За исключением того, что фактически это было не правдой. Во всяком случае, Констанс теперь выглядела более обеспокоенной и более возбужденной. Она вернулась к созерцанию огня, и разговор прервался. Только через несколько минут, она снова взглянула на Пендергаста.
— Есть кое-что, о чем Диоген сказал мне незадолго до твоего появления.
— Что именно?
— Он заметил, что мой сын — наш сын, его и мой — нуждается в большем, чем быть предметом почитания и девятнадцатым перевоплощением Ринпоче в отдаленном и тайном монастыре. Он всего лишь ребенок, и ребенок нуждается в родителях, а не в служителях, поклоняющихся ему.

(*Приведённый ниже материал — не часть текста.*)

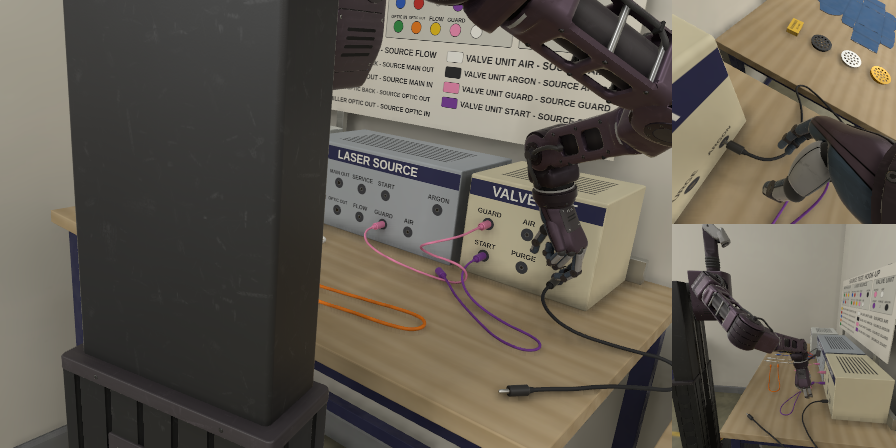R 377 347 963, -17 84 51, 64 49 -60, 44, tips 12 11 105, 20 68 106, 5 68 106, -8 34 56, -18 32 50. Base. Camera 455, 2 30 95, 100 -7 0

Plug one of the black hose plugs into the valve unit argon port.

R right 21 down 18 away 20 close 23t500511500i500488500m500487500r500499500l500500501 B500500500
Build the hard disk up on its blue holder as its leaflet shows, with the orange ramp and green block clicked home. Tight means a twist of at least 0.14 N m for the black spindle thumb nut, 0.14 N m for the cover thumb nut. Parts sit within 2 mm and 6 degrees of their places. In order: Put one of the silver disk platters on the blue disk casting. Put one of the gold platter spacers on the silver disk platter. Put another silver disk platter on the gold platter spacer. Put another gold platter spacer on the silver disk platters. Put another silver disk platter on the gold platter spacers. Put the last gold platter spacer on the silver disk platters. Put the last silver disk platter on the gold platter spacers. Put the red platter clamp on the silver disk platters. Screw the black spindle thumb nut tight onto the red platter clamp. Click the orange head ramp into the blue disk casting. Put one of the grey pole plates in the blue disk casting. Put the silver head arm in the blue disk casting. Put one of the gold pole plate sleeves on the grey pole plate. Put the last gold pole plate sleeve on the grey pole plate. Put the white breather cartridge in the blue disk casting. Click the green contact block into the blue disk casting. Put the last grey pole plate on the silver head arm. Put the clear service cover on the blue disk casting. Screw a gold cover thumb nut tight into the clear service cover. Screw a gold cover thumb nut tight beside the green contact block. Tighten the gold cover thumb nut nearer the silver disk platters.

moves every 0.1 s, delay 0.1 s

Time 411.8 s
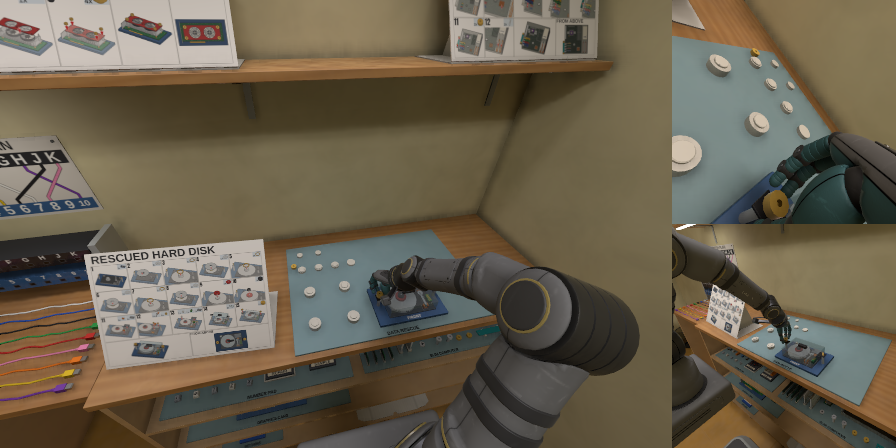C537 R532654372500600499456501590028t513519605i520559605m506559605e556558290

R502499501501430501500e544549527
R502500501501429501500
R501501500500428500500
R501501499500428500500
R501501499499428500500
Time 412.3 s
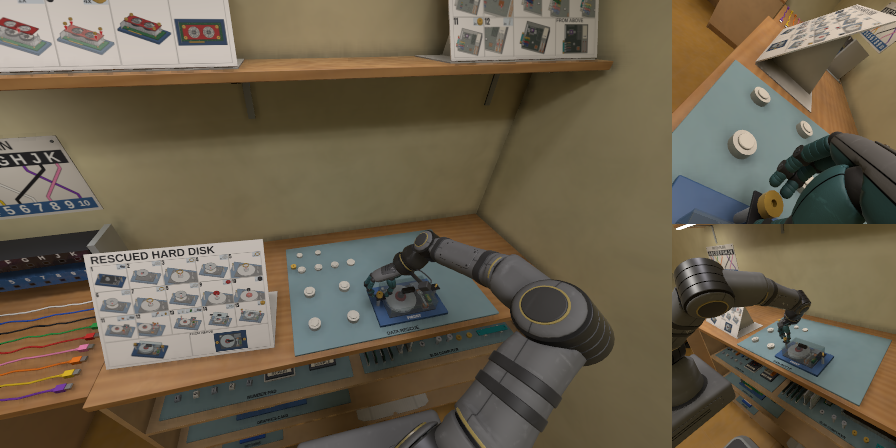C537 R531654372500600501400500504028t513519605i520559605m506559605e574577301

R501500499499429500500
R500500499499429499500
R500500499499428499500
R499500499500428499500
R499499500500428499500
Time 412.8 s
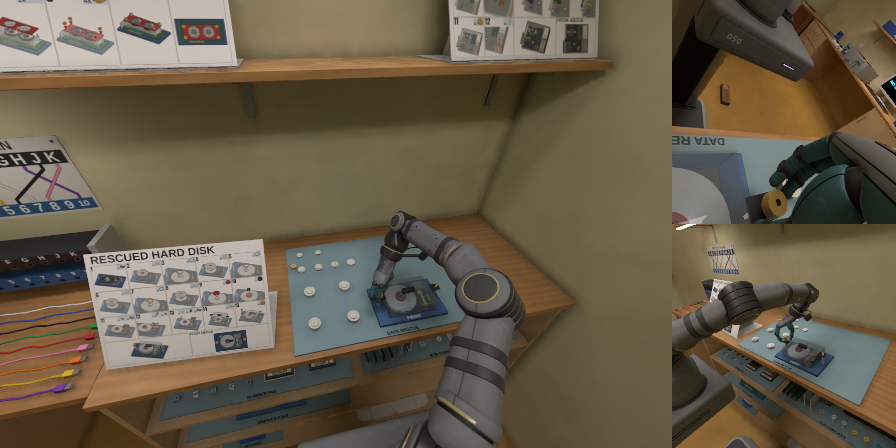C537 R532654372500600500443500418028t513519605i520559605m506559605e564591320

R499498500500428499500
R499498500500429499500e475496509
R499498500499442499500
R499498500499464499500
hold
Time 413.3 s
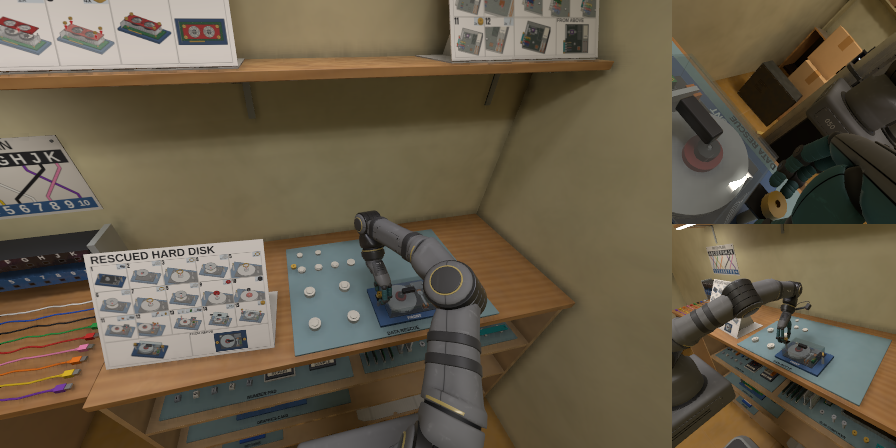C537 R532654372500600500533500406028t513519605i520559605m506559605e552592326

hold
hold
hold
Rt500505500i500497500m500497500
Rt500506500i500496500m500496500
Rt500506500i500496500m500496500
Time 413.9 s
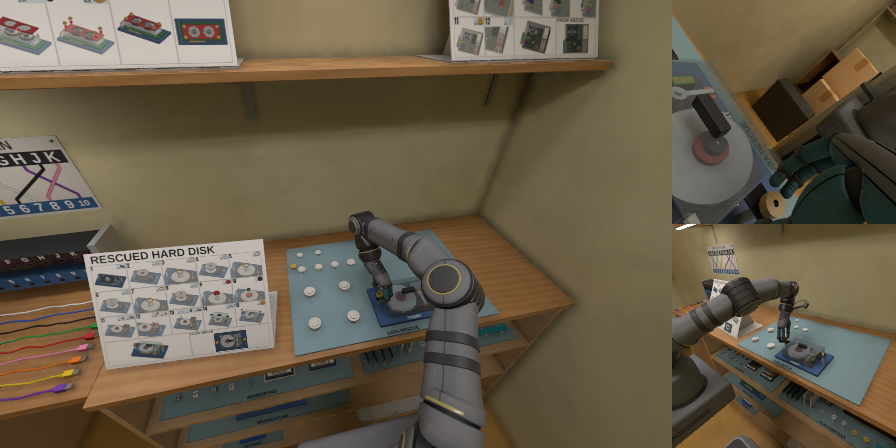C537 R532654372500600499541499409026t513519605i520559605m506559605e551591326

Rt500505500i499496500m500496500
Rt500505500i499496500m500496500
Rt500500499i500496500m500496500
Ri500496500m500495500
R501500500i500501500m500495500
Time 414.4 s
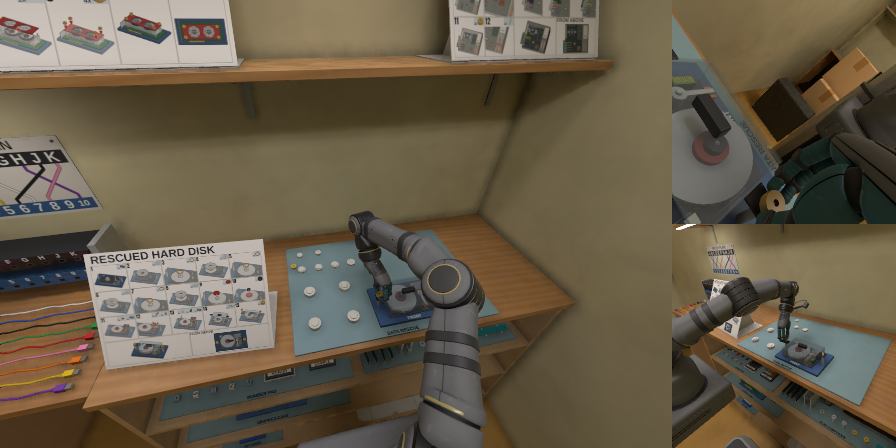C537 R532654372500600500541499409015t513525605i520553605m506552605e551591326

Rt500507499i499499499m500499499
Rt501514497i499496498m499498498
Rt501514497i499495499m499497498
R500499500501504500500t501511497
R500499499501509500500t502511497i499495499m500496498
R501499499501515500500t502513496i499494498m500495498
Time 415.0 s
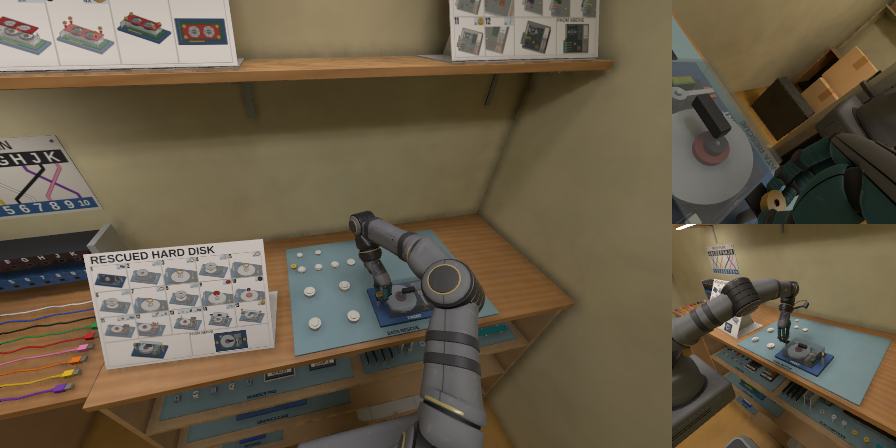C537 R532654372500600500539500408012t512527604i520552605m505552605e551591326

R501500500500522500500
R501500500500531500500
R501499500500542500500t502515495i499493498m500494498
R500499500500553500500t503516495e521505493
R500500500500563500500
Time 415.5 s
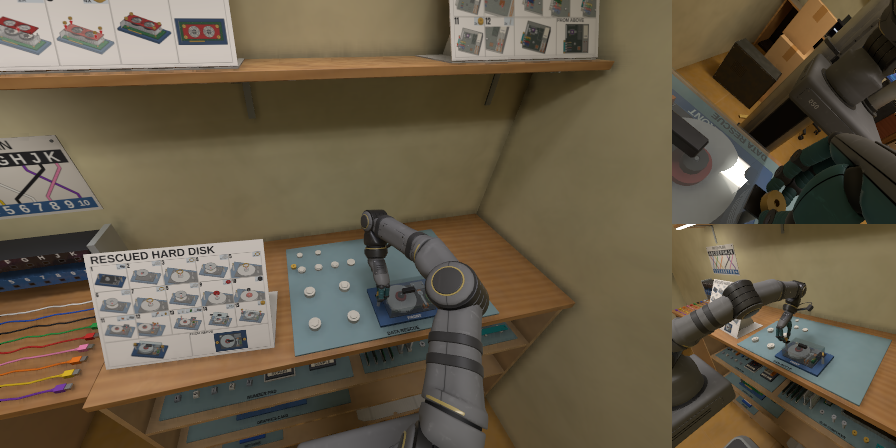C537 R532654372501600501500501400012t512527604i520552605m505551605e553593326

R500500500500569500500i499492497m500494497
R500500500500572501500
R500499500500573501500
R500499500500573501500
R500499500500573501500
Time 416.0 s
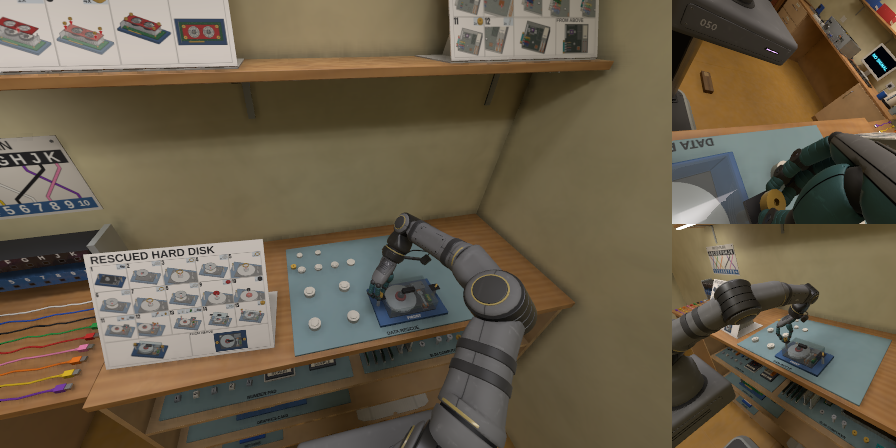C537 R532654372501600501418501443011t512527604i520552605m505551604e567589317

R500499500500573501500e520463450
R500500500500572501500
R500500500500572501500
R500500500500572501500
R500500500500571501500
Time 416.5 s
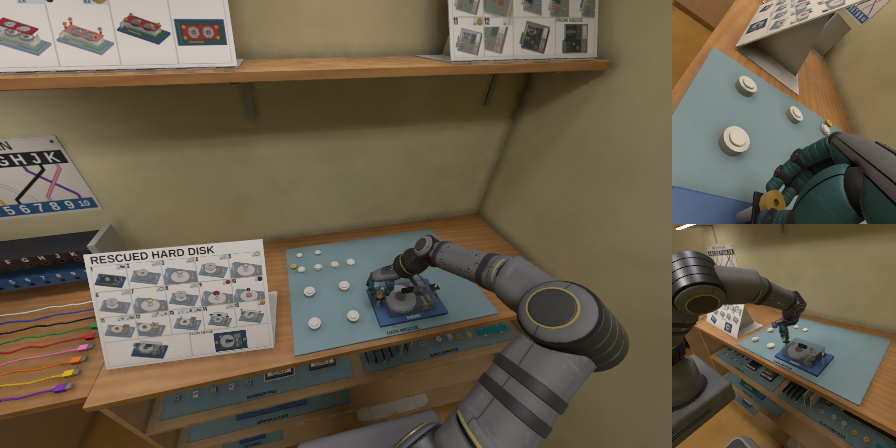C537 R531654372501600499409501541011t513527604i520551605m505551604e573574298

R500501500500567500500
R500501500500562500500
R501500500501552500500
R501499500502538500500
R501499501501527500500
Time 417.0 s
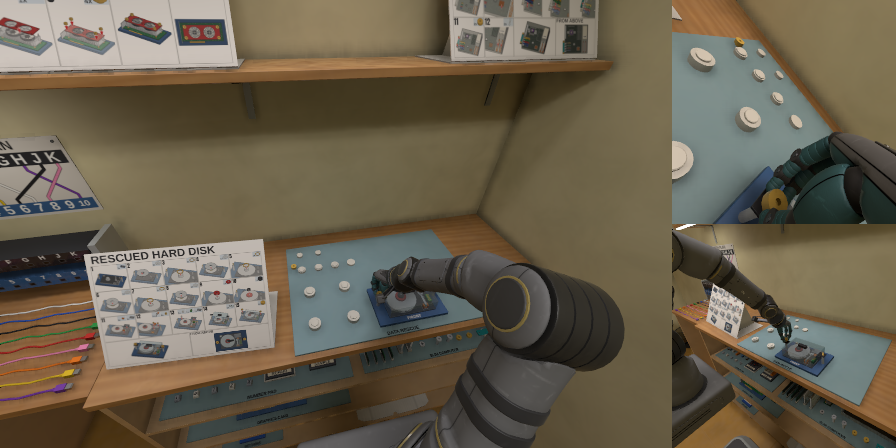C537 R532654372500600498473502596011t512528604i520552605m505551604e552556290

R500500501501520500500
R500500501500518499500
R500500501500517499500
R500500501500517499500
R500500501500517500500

— Ты уже навещала его, — заметил Пендергаст.
— Да. И ты знаешь, что? Монахи даже не сказали мне его религиозное имя. Они сказали, что это секрет, который должен быть известен только посвященным и никогда не упоминаться вслух, — она покачала головой. — Он мой сын, я люблю его... и я даже не знаю этого его имени.
Сейчас она часто и глубоко дышала.
— Я приняла решение остаться с ним.
— Еще один визит?
— Нет. Я буду жить с ним. В монастыре.